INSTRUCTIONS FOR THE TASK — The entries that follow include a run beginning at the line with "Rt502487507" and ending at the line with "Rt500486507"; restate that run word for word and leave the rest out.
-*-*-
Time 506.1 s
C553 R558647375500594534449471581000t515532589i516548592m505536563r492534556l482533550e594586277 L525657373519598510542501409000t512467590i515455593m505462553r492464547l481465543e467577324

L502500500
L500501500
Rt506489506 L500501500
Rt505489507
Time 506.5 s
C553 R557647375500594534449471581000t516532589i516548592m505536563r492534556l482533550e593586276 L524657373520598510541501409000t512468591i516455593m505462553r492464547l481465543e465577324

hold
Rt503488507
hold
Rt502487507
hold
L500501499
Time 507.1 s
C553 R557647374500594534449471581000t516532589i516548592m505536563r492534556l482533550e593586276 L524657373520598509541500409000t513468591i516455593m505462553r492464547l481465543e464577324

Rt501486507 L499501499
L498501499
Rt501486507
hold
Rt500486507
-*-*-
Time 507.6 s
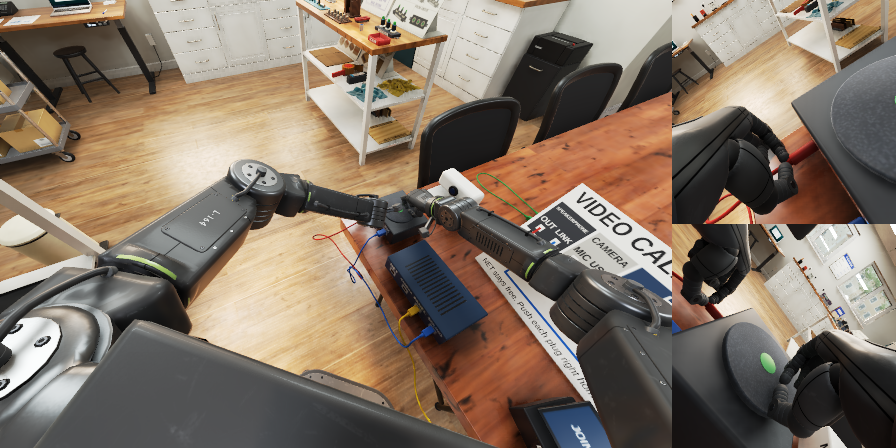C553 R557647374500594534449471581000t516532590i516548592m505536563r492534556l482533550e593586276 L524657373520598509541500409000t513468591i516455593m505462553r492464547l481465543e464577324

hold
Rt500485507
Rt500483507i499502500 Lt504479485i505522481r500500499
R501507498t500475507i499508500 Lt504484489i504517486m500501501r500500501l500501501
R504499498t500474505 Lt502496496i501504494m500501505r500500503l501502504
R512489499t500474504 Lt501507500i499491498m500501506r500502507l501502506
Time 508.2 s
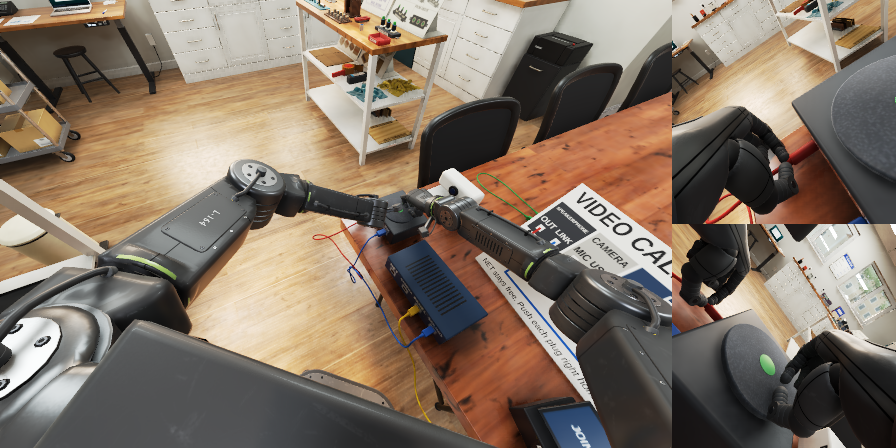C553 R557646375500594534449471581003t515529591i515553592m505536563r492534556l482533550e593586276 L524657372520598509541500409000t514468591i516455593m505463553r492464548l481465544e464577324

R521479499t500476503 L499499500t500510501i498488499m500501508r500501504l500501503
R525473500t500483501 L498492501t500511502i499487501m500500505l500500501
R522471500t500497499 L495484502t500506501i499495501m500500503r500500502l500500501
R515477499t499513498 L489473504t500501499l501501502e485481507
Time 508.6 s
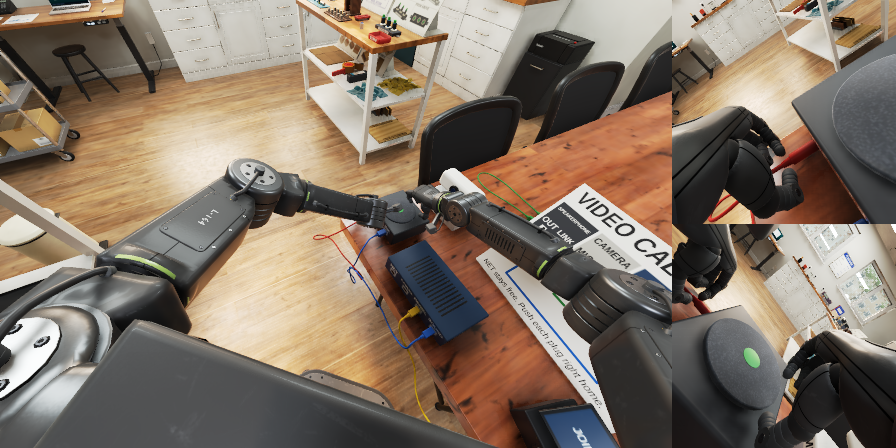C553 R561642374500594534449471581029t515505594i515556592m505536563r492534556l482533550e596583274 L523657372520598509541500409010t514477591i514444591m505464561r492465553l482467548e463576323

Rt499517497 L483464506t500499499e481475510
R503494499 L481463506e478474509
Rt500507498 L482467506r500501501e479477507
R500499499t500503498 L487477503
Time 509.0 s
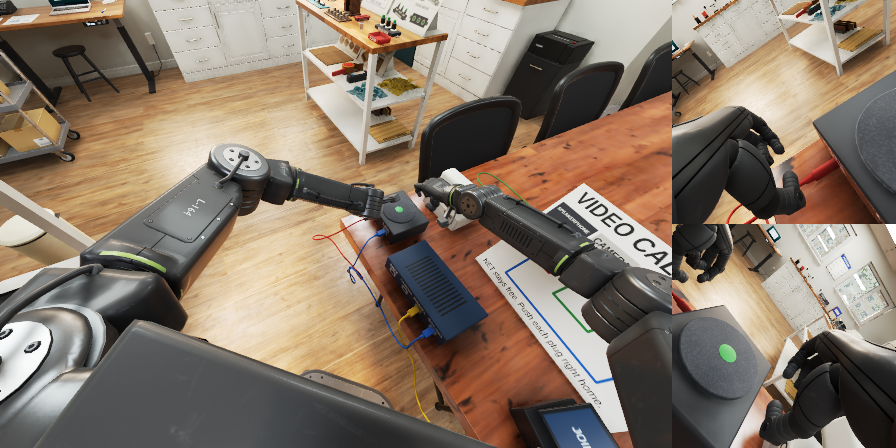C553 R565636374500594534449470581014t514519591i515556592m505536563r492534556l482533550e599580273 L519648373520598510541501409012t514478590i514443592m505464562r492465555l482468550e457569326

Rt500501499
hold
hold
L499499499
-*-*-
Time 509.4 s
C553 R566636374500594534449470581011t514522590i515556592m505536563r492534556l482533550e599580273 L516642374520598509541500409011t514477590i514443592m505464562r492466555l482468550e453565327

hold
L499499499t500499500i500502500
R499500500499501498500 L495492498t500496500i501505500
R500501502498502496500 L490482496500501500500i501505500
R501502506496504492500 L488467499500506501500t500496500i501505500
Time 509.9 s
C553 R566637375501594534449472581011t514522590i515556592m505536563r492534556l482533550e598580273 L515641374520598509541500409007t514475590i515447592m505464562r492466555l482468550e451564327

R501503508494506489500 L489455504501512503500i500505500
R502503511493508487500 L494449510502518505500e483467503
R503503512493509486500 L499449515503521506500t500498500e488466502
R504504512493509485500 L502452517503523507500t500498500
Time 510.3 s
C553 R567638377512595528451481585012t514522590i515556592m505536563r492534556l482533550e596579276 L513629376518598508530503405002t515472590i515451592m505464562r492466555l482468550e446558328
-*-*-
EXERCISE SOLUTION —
Rt502487507
hold
L500501499
Time 507.1 s
C553 R557647374500594534449471581000t516532589i516548592m505536563r492534556l482533550e593586276 L524657373520598509541500409000t513468591i516455593m505462553r492464547l481465543e464577324

Rt501486507 L499501499
L498501499
Rt501486507
hold
Rt500486507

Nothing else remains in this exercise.